Credit card debt first hit a trillion dollars in August.

   DailyWire.com
credit card and money, credit card putted on dollars.
(Getty Images)

Americans are sinking deeper into financial struggles with a whopping $1.1 trillion in credit card debt, and a record number also cannot afford their rent.

Credit card debt jumped by $50 billion in just the last quarter of the year, 4.6% more than the previous quarter, according to data released Tuesday by the Federal Reserve Bank of New York.

Credit card debt first hit a trillion dollars in August.
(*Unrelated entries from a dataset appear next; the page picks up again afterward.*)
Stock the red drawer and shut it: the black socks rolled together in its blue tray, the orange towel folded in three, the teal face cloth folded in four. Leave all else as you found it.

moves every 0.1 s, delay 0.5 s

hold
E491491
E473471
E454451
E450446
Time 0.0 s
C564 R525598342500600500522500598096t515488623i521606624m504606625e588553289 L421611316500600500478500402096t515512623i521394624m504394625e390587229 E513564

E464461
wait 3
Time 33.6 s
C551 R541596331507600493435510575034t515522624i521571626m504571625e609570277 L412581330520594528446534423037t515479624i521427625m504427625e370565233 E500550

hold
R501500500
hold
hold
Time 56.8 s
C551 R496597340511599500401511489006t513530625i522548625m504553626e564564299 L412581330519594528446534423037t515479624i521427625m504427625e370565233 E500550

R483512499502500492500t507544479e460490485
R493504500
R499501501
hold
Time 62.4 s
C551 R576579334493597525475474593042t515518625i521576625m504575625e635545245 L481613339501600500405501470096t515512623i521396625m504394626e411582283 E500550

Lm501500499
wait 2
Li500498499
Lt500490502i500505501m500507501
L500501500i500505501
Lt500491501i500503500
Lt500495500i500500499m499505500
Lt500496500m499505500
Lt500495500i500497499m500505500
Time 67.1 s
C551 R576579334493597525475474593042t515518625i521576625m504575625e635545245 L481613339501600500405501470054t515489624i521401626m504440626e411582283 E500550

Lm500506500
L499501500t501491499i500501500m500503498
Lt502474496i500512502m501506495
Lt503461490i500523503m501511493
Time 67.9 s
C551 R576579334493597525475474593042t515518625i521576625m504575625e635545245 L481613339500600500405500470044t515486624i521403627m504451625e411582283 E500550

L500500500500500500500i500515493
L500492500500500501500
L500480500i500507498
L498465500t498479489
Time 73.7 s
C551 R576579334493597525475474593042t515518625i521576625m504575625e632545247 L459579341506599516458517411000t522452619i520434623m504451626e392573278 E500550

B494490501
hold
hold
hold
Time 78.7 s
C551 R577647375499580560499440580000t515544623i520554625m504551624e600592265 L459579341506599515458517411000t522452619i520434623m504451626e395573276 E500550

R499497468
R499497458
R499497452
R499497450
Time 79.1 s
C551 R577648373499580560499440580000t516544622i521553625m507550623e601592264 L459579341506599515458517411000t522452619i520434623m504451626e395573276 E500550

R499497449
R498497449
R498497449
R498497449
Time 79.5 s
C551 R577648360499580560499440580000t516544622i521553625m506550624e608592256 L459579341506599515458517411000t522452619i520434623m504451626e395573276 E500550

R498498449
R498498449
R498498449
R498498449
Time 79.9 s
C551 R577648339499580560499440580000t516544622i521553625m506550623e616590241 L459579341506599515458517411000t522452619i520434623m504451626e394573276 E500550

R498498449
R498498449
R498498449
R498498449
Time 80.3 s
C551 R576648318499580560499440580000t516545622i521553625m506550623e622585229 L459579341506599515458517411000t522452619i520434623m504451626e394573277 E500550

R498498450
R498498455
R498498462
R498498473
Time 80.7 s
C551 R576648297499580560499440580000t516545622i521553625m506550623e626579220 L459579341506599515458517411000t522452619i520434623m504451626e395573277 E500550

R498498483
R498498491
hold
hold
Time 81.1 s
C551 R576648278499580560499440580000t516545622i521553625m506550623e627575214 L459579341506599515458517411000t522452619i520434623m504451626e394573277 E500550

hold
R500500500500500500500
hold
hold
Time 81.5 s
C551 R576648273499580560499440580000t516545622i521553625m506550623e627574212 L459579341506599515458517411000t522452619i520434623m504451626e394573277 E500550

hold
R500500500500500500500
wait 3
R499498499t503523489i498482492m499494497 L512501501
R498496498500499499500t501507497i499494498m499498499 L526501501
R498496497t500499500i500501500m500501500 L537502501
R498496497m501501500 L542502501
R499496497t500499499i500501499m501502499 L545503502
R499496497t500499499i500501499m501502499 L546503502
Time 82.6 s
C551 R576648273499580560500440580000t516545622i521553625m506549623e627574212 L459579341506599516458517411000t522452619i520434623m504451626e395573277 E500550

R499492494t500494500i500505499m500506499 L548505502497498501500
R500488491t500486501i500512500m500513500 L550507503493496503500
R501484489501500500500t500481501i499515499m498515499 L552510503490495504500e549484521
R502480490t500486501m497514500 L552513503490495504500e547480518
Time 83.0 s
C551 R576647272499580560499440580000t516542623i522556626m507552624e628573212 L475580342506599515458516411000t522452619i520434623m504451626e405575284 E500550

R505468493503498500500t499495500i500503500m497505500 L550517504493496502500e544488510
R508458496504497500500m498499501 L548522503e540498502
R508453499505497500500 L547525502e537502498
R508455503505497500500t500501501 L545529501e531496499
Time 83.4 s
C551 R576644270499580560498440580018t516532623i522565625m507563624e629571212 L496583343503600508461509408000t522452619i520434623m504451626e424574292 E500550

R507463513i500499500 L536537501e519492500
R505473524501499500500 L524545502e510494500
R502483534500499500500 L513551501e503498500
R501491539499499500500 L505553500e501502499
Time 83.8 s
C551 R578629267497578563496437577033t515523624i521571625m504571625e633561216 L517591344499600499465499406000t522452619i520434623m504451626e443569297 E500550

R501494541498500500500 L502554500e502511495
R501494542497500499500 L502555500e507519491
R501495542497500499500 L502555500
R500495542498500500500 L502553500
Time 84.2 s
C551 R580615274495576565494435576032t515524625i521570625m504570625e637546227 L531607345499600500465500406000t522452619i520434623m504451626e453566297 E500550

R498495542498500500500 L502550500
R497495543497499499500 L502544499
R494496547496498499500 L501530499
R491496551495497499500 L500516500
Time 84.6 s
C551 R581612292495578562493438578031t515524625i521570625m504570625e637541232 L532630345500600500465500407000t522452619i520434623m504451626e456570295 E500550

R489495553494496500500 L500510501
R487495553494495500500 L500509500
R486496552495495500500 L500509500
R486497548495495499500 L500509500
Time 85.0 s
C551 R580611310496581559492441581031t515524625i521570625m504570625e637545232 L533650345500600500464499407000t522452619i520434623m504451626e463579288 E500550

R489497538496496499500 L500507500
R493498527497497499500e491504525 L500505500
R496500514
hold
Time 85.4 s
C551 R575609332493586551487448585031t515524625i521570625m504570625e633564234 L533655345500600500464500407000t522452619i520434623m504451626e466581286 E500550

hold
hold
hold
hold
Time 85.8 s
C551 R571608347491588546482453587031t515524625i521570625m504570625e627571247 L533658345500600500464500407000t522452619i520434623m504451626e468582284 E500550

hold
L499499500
Missed credit card payments are also rising among all age groups, especially people in their 30s, the data shows.

“In the case of credit cards, it looks like things have reverted to a level that is worse than pre-pandemic,” New York Federal Reserve researchers told reporters on a call Tuesday.

Inflation and spiking rents are driving credit card debt.

The total household debt also jumped $212 billion up to $17.5 trillion in the last quarter of the year.

Another factor of debt is rising car prices — used cars and new cars are much more expensive than before the pandemic.

Car loans rose by $12 billion in the last quarter of the year, hitting $1.61 trillion. Delinquencies on those loans also increased.

Meanwhile, more Americans than ever are spending a significant portion of their income on rent.

A record 22.4 million renters, about half the country’s renters, were spending more than 30% of their income on rent and utilities in 2022, according to a report released earlier this month by Harvard’s Joint Center for Housing Studies.

The rental market is now cooling, but rent prices are still much higher than pre-pandemic, and wage growth has not kept up.

Median weekly wages grew only 1.7% between 2019 and 2023, government figures show.

People earning between $45,000 and just under $75,000 a year saw the most significant increase in newly “cost-burdened” renters, according to the report.

“So you can certainly imagine the kinds of tradeoffs that have to happen,” Whitney Airgood-Obrycki, a senior research associate at the Harvard center, told ABC News.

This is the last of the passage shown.